Et homme au teint blême, le visage crispé, les sourcils broussailleux, la grosse moustache blanche couvrant, en désordre, presque toute la bouche, c'est le président du Conseil Georges Clemenceau, en ce début d'après-midi du lundi 11 novembre 1918.
Le chef du gouvernement est tassé au fond d'une voiture, à laquelle les gendarmes tentent d'ouvrir un passage, afin qu'elle puisse gagner le Palais-Bourbon, malgré la foule innombrable rassemblée devant la Chambre des députés.
Clemenceau doit présenter officiellement le texte de l'armistice, signé en forêt de Compiègne, dans la clairière de Rethondes, et entrant en application, ce lundi, à 11 heures.
Un coup de canon, puis les sonneries des cloches de toutes les églises de Paris ont annoncé la capitulation allemande.
Le IIe Reich, proclamé par Bismarck, dans la galerie des Glaces, à Versailles, en janvier 1871, s'est incliné. L'heure de la revanche est venue : l'Alsace et la Lorraine, annexées par les Allemands dès 1870, font à nouveau partie de la mère patrie.
On a retiré le voile de crêpe noir qui recouvrait la statue de Strasbourg, place de la Concorde.
La foule a envahi les Champs-Élysées, les ponts, les places, les boulevards. Elle danse, elle chante, elle porte les soldats en triomphe.

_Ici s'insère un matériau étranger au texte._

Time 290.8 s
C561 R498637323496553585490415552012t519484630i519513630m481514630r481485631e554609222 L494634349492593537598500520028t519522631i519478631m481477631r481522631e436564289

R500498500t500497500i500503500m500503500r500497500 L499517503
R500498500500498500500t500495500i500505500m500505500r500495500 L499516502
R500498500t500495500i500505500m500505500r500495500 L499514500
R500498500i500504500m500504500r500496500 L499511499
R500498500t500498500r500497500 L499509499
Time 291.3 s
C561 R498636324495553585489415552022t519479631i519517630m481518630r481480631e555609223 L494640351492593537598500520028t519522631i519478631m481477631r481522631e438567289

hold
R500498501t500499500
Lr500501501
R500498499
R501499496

«Les soldats de tous pays embrassent toutes les femmes», écrit un adolescent dans son journal. On agite des drapeaux alliés. On scande «Vive Clemenceau». On s'agglutine, malgré les gendarmes, autour de la voiture du président du Conseil. On découvre Clemenceau, vieil homme, le visage fermé, qui répond aux acclamations, en levant d'un geste las ses mains gantées de gris.
On est fasciné par cet homme si vieux (77 ans !) qui paraît écrasé de fatigue.

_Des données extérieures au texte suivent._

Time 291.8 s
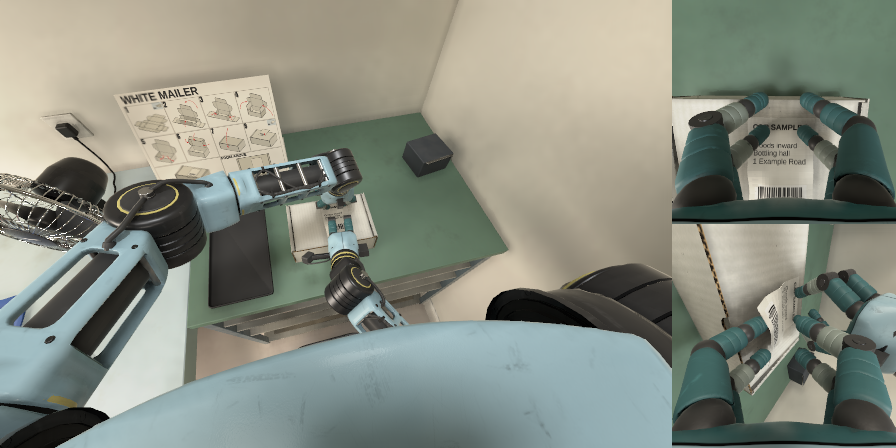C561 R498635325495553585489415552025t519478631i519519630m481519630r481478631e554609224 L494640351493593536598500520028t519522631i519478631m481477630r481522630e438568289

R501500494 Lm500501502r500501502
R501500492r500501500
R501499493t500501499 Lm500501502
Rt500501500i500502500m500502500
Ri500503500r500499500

C'était donc lui celui qu'on avait surnommé le Tigre, le Tombeur de ministères, qui s'était opposé à Gambetta, à Ferry, à Poincaré, qui avait déjà 73 ans en 1914 !
Son attitude imposait le respect, et l'on s'écartait de la voiture mais l'on continuait à l'acclamer.
C'était Clemenceau, le radical, le patriote, qui avait pris la défense de Dreyfus, qui avait impitoyablement brisé les grèves lorsqu'il était ministre de l'Intérieur, premier flic de France.
C'était le Père la Victoire !
Le 6 novembre, devant les députés, alors que la signature de l'armistice n'était plus qu'une question d'heures ou de quelques jours, il avait déclaré :
«Et maintenant il faut gagner la paix, c'est peut-être plus difficile que de gagner la guerre. Il faut que la France se ramasse sur elle-même, qu'elle soit disciplinée et forte.»